As the Trump transition team rolls out names for cabinet posts, the most anticipated name is that of his Supreme Court nominee.
Based upon his public statements and the list of names he released in September, Trump’s nominee is expected to fit the Scalia-mold. Should those expectations hold, getting that nominee confirmed by the Senate may prove to be a challenge, but not an impossibility.
We can expect Senate minority leader Charles Schumer and Senate Democrats to strongly oppose any nominee that shares Scalia’s jurisprudence. But Schumer and Senate Democrats have to tread carefully: numerous Senate seats are up for reelection in 2018, including those from states that just voted for Trump (among others, Florida, Montana, Missouri, North Dakota, and West Virginia). If Democrats push too hard against Trump’s agenda, these incumbents run the risk of alienating their constituents.
We can expect the Democrats to use the famed filibuster to obstruct the nomination. (Under current Senate rules, 60 votes are needed to end a filibuster and vote on a Supreme Court nominee—more votes than the Republicans have.) However, if Democrats refuse to cooperate, Republicans may employ the so-called nuclear option i.e. Republicans may change the Senate rules and require that only a simple majority be needed to end a filibuster respecting a Supreme Court nominee. The Democrats opened the door to this possibility by employing the nuclear option themselves in November 2013 in order to vote through numerous executive branch and judicial nominations over Republican filibusters. Having a precedent makes it far more likely that Republicans would consider the option.
A Few Cases To Watch
The composition of the Court could prove decisive in several cases to be considered this term, among them:
Trinity Lutheran Church of Columbia, Inc. v. Pauley
In this religious liberty case, a Lutheran church that runs a school and daycare applied for a grant from the state of Missouri for a new, safer playground surface made from recycled tires. The state offered the aid program to nonprofit organizations across the state. Even though Trinity Lutheran met all criteria for the grant, the state denied its request solely on the grounds that it was a church.
This case poses several important questions:
- Can a state exclude a church (or any other religious institution) from an otherwise neutral and secular program when there is no valid Establishment Clause concern i.e. no concern that the state is promoting a religious message or entangling itself in religious affairs?
- Does the state violate the Free Exercise and Equal Protection Clause when it discriminates against the church?
- Can the state discriminate against a religious institution simply because it is religious?

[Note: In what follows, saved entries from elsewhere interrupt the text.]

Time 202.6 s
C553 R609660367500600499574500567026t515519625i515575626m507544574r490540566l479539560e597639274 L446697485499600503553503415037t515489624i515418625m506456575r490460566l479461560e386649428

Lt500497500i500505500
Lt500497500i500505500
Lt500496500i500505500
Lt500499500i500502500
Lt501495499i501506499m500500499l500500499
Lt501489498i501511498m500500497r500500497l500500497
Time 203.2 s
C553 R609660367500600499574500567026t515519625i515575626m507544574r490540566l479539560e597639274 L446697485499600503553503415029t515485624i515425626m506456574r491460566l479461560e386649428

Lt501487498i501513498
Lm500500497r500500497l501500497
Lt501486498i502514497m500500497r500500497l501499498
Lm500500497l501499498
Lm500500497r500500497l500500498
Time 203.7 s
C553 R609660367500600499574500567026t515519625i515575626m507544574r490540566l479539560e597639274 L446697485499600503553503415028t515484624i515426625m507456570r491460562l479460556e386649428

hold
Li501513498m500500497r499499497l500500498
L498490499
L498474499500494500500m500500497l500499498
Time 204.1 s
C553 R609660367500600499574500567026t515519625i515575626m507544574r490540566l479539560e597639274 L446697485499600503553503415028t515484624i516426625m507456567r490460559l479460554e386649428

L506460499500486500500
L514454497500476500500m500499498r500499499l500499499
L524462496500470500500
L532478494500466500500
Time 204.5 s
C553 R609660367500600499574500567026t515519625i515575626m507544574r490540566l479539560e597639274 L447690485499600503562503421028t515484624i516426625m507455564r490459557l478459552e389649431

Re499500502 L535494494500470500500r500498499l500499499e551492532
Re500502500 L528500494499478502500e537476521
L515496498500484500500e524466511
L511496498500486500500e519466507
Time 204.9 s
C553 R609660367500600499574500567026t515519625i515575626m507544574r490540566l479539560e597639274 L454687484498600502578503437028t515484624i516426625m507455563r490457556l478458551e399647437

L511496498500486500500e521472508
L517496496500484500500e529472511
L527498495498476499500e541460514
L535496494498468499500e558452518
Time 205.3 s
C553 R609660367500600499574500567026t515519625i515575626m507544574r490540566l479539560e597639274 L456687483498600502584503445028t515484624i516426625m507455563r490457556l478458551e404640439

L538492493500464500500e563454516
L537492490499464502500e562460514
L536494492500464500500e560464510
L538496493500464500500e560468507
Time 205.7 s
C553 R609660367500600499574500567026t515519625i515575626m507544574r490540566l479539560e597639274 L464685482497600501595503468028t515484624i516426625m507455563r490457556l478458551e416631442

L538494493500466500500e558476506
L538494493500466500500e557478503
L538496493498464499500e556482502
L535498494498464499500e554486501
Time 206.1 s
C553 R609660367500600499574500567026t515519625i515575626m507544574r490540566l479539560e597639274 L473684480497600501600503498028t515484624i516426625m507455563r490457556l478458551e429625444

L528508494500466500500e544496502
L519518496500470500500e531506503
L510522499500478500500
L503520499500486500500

The tire program is facially neutral. By making a grant, the state would in no way be promoting a religious message or involving itself in the inner workings of the church. In denying the grant, the state punished the church for its religious identity, refusing to give it benefits that any other nonprofit could receive.
Grimm vs. Gloucester County School Board
A second important case to watch involves a Commonwealth of Virginia school board and a student suffering from gender dysphoria. The Virginia school board has petitioned the Supreme Court for a review of the Obama Administration’s reinterpretation of Title IX and Title IX regulations as they relate to school bathrooms.
At issue in the case is the Department of Education’s (DOE) reinterpretation of the word “sex.” According to a long-standing Title IX regulation, schools are permitted to “discriminate” on the basis of sex by providing separate bathrooms for male and female students. The DOE, through an opinion letter issued by a low level official, (but not published or subjected to a notice and comment period) is now interpreting this regulation to mean that “sex” refers to gender identity as well as biological reality.
The administration followed up with a “Dear Colleague” letter (sent after the initiation of this lawsuit) to all school districts informing them that their Title IX funding would be jeopardized if they do not allow students suffering from gender dysphoria access to the bathroom of choice. (The action threatened in this letter has since been enjoined by a federal district court in Texas.) The policy in these two letters, drafted without any notice or comment from the public, and going far beyond what Congress intended when it passed Title IX, form the shaky basis for the government’s argument that students should be granted access to the bathrooms, locker rooms and showers of the sex with which they identify, even if it differs from their biological sex.
With this case, the Court has the opportunity to better define how an agency interprets its own regulations and how those interpretations interface with laws passed by our representatives in Congress.
These are just two cases that the Supreme Court has agreed to hear this term, and we can expect a great many other significant legal issues to come before the Court in the near future. Now more than ever we need a Court that will preserve the rule of law in our country. Now more than ever we need a Supreme Court nominee who is not afraid to overturn bad precedent in favor of holdings in line with a faithful reading of the Constitution.